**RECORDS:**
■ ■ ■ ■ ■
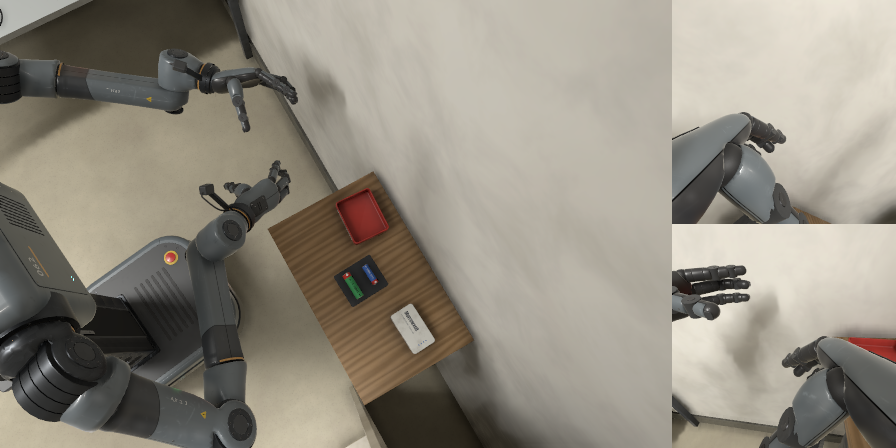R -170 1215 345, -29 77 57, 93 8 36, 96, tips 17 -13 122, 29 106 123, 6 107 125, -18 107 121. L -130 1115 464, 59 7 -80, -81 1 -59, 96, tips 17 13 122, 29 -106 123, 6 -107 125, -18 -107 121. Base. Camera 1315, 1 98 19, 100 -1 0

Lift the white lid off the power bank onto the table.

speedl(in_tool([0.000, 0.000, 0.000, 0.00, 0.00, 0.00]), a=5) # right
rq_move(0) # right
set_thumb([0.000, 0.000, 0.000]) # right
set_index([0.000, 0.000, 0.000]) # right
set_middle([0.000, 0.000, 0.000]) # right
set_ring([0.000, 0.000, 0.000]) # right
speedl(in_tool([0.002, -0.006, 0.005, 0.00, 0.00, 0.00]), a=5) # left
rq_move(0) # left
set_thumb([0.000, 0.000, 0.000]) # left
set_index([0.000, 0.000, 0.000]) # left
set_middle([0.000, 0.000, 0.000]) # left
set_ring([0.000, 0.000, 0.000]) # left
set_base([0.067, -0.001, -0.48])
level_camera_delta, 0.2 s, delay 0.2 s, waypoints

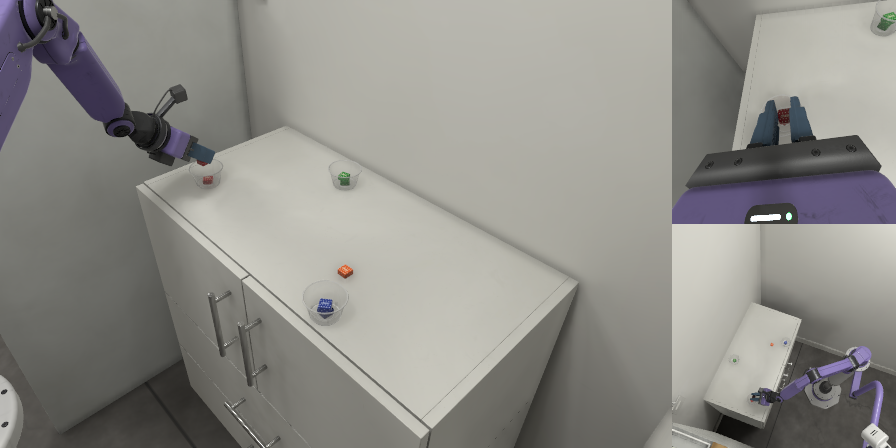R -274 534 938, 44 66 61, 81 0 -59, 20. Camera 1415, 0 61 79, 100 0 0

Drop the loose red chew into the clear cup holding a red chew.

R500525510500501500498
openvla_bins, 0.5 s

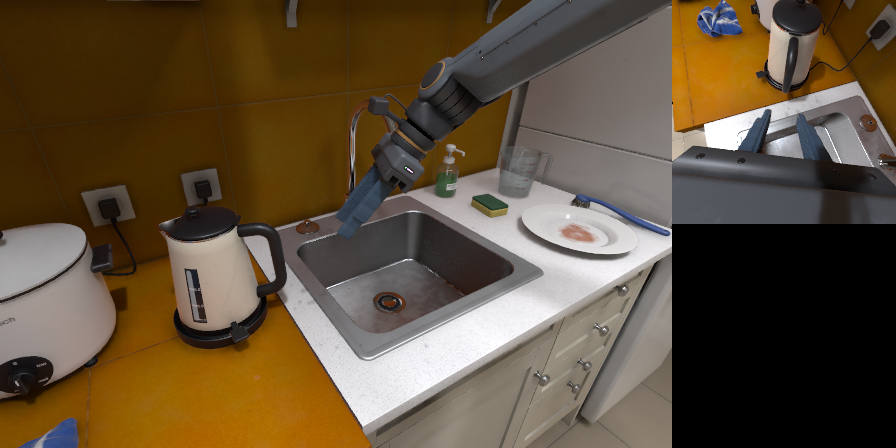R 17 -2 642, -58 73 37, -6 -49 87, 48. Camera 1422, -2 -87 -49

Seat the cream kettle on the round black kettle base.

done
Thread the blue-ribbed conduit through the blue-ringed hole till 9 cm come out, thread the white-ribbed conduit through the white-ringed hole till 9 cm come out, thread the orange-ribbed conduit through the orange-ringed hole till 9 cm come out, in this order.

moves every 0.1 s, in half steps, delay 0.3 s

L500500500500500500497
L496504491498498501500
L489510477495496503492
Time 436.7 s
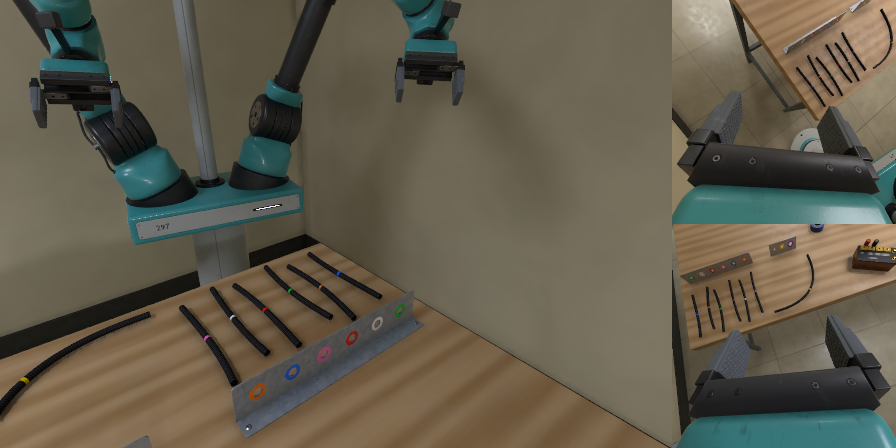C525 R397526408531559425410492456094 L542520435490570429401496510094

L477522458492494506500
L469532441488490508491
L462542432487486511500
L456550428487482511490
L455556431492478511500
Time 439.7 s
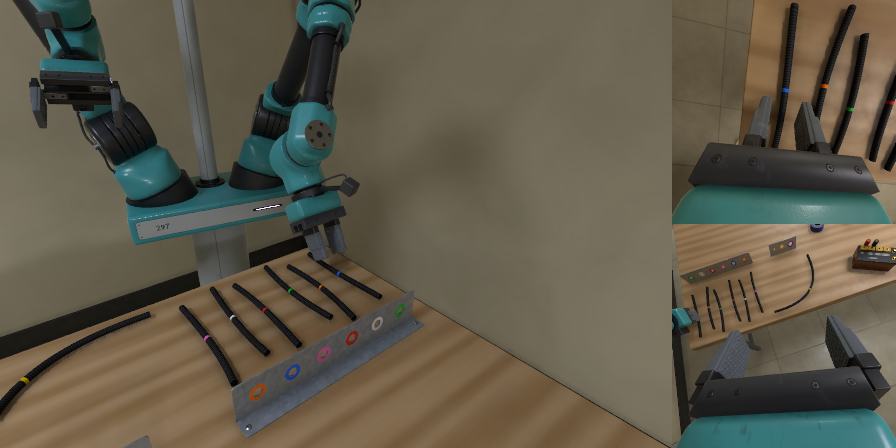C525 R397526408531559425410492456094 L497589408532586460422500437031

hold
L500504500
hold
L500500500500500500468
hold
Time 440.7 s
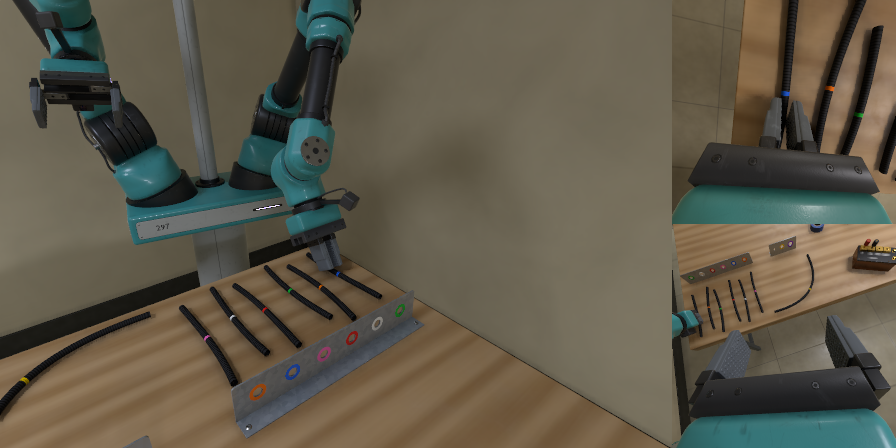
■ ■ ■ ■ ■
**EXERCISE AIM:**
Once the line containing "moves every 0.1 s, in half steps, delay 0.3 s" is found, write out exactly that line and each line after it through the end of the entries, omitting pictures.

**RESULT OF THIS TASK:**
moves every 0.1 s, in half steps, delay 0.3 s

L500500500500500500497
L496504491498498501500
L489510477495496503492
Time 436.7 s
C525 R397526408531559425410492456094 L542520435490570429401496510094

L477522458492494506500
L469532441488490508491
L462542432487486511500
L456550428487482511490
L455556431492478511500
Time 439.7 s
C525 R397526408531559425410492456094 L497589408532586460422500437031

hold
L500504500
hold
L500500500500500500468
hold
Time 440.7 s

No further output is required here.